Miller excelle dans l’art d’équilibrer ses sujets. Elle fait témoigner l’inspiration réelle du personnage de Johnny Boy dans « Mean Streets », offrant une perspective inattendue. Elle pousse son époux, Daniel Day-Lewis, à établir un lien entre « Le Temps de l’innocence » et le reste de l’œuvre de Scorsese, en soulignant « sa sauvagerie ». Quant aux années « coke » de la production de « New York, New York », Paul Schrader les décrit sans détour comme « des années cocaïne » et le plateau comme « très cokaïné ».

Isabella Rossellini, son ex-épouse, éclaire également une période difficile de la vie de Scorsese, marquée par une expérience de mort imminente en 1978 et une colère destructrice. « Il pouvait démolir une pièce », raconte-t-elle, se souvenant de ses réveils matinaux empreints de mots doux comme « fuck it, fuck it ». Elle reconnaît cependant que cette fureur se canalisait dans son travail, lui conférant l’endurance nécessaire pour les tournages.

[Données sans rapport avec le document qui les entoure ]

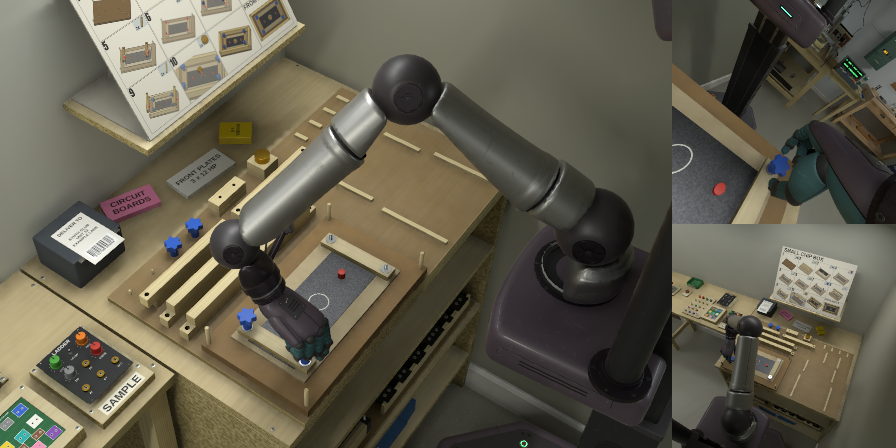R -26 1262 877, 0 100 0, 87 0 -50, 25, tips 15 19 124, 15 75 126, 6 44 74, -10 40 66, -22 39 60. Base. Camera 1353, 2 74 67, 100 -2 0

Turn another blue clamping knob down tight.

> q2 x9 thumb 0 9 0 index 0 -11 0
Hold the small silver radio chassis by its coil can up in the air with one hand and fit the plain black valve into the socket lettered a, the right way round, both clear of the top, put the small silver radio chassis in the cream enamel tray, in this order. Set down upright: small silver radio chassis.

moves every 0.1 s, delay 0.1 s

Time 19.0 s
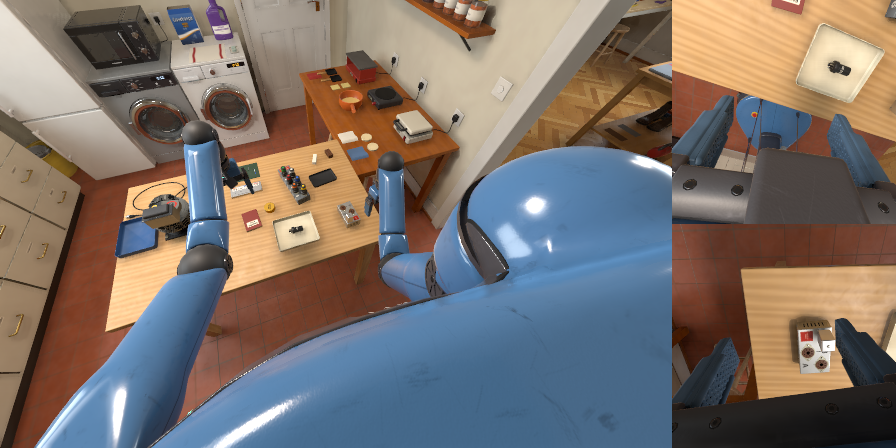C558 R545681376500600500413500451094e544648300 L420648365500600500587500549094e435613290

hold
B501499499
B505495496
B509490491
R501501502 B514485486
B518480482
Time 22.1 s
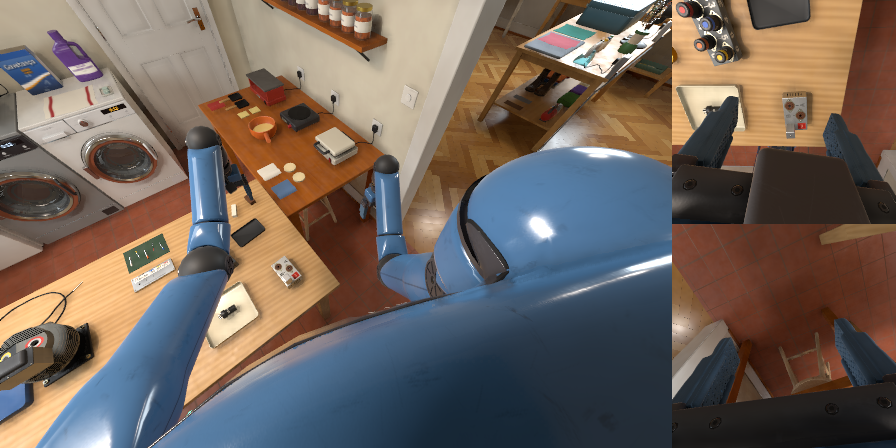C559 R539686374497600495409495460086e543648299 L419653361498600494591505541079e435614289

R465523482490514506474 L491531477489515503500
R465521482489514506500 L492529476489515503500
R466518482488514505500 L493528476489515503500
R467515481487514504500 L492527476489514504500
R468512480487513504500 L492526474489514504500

Scorsese lui-même attribue à la thérapie le mérite de lui avoir sauvé la vie : « Si ce n’était pas pour le docteur – cinq jours par semaine, des appels le week-end, un travail solide et régulier pour remettre mon cerveau en place – je serais mort. »

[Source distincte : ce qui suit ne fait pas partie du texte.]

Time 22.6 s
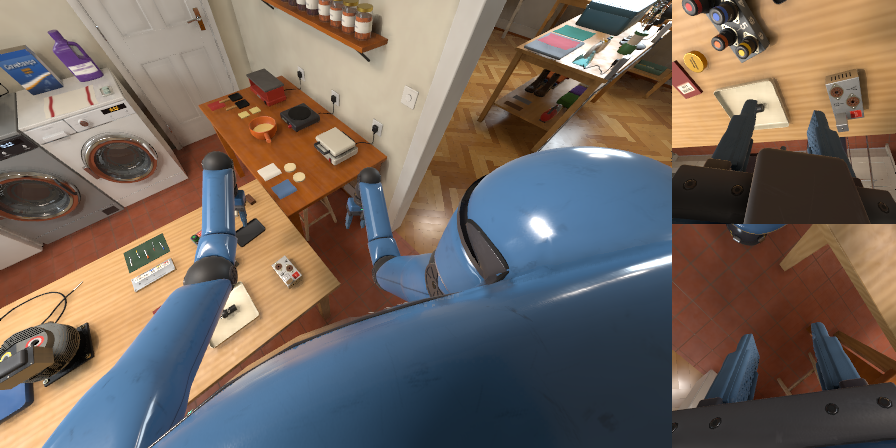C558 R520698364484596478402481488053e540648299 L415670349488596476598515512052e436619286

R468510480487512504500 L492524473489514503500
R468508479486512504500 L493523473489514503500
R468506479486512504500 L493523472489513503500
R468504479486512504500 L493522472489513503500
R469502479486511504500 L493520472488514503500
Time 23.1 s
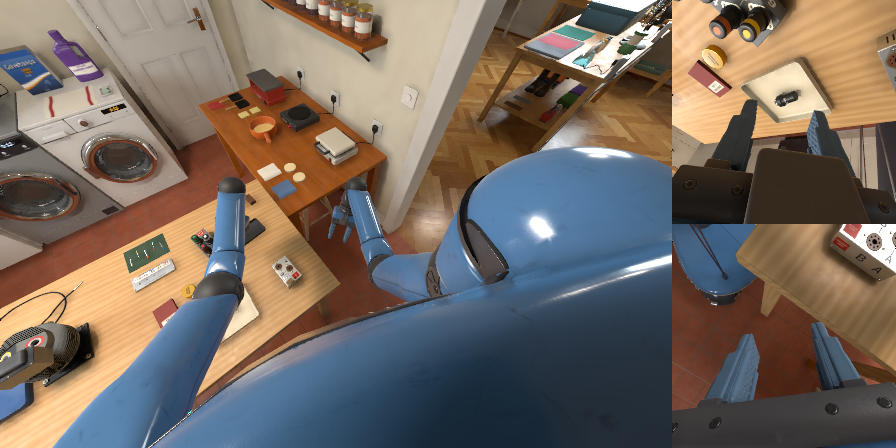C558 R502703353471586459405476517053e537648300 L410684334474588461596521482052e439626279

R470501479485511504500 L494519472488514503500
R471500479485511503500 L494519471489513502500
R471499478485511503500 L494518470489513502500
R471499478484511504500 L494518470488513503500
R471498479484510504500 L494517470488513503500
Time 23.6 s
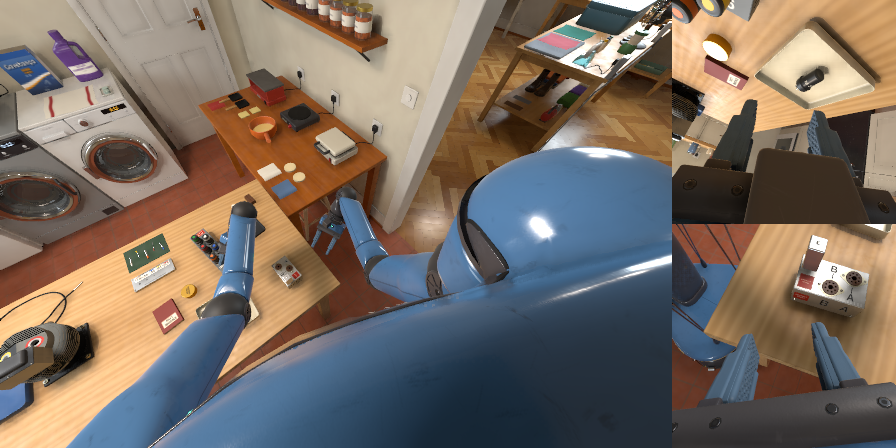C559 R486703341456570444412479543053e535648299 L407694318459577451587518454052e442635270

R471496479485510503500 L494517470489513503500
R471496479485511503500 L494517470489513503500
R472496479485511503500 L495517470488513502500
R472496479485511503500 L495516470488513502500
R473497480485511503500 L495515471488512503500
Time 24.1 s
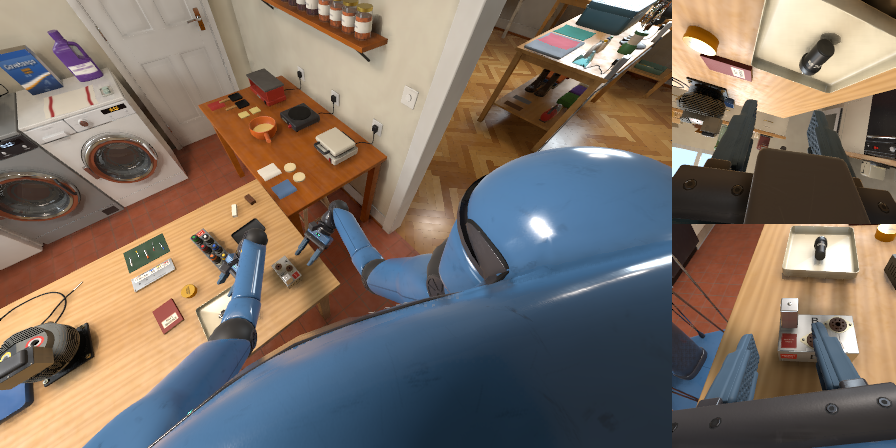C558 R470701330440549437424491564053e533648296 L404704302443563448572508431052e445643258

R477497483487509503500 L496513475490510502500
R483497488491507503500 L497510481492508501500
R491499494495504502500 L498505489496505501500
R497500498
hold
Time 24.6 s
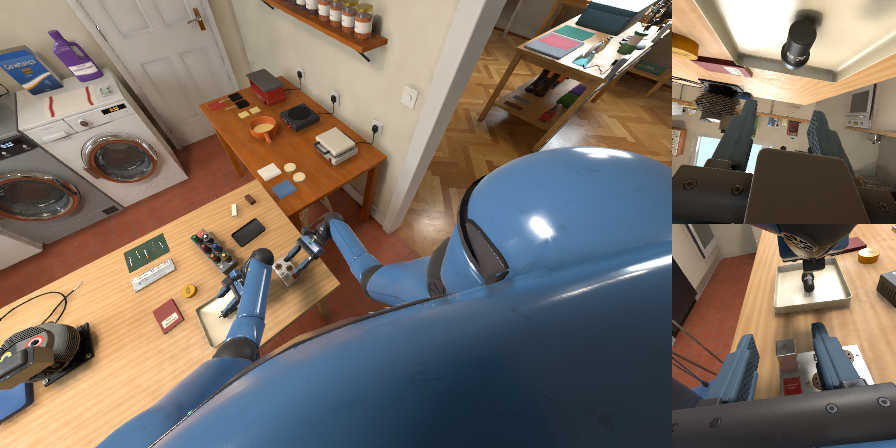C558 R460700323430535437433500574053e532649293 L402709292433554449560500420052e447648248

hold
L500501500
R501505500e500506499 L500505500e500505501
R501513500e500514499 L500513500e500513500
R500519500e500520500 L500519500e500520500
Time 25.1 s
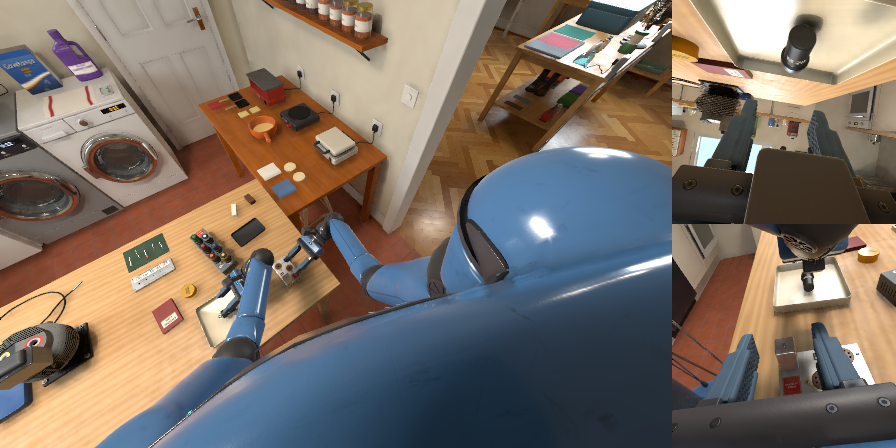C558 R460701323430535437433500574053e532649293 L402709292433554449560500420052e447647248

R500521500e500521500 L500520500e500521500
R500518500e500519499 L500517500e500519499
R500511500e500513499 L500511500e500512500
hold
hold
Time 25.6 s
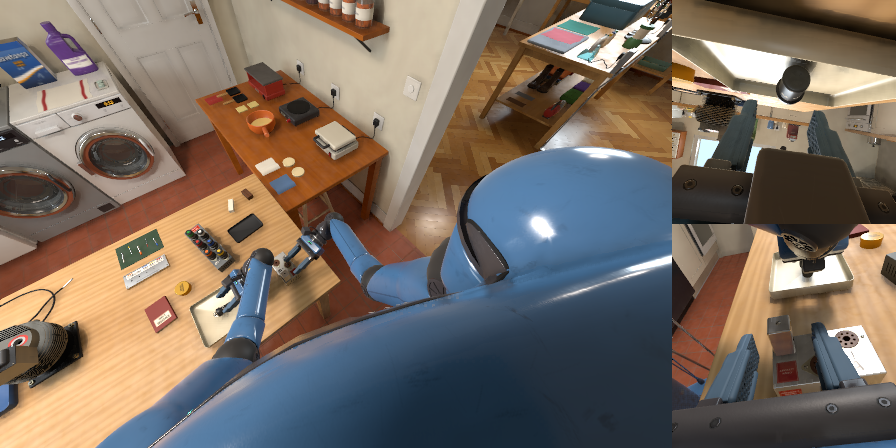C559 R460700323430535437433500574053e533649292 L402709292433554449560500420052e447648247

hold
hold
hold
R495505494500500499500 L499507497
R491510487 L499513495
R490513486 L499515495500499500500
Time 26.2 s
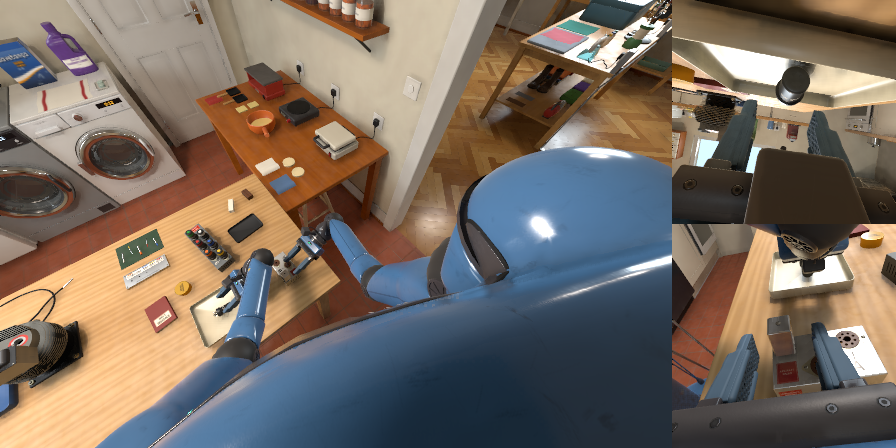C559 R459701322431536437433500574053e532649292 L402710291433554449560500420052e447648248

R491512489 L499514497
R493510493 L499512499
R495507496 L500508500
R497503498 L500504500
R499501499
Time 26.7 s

Les admirateurs du cinéaste et les critiques pourraient retrouver certains éléments déjà abordés dans cette série de cinq heures. Les fans de certains films pourraient regretter le temps limité accordé à chacun, notamment « Hugo », unique long métrage non analysé. L’absence de son travail télévisuel, comme « Boardwalk Empire » ou « Vinyl », est également à noter.

Cependant, le plaisir de visionnage de « Mr. Scorsese » est indéniable. On y découvre des anecdotes savoureuses, comme celle du bureau jeté par la fenêtre sur le plateau de « Gangs of New York » lors d’une dispute avec Harvey Weinstein, ou Thelma Schoonmaker racontant comment Scorsese dirigeait sa propre mère (« Il disait littéralement : ‘Ok, Maman, commence maintenant’ »). Leonardo DiCaprio lui-même se montre visiblement mal à l’aise en décortiquant le plan d’ouverture du « Loup de Wall Street » pour prononcer les mots « fesses de femme ».

L’analyse de Miller est tout aussi précieuse. De la chanson d’ouverture « Sympathy for the Devil » qui accompagne un montage de questions existentielles soulevées par ses films, au message final soulignant que Scorsese vit littéralement pour le cinéma, même au péril de sa vie, « Mr. Scorsese » confronte les dichotomies de son sujet et démontre comment chaque film contribue à les unir et à les définir.

Pour conclure sa thèse introductive, un animateur télé demande à Scorsese : « Vous avez dit un jour : ‘Je suis un gangster, et je suis un prêtre.’ » Scorsese répond : « J’ai dit à Gore Vidal un jour : ‘Dans mon quartier, on ne peut être que l’une des deux choses : soit prêtre, soit gangster.’ Et [Vidal] a dit : ‘Et vous êtes devenu les deux.’ »

Pour paraphraser Spike Lee, Dieu merci, il l’a fait. Dieu merci, il a pu. Et Dieu merci, il a trouvé tant de façons de partager son univers avec le monde.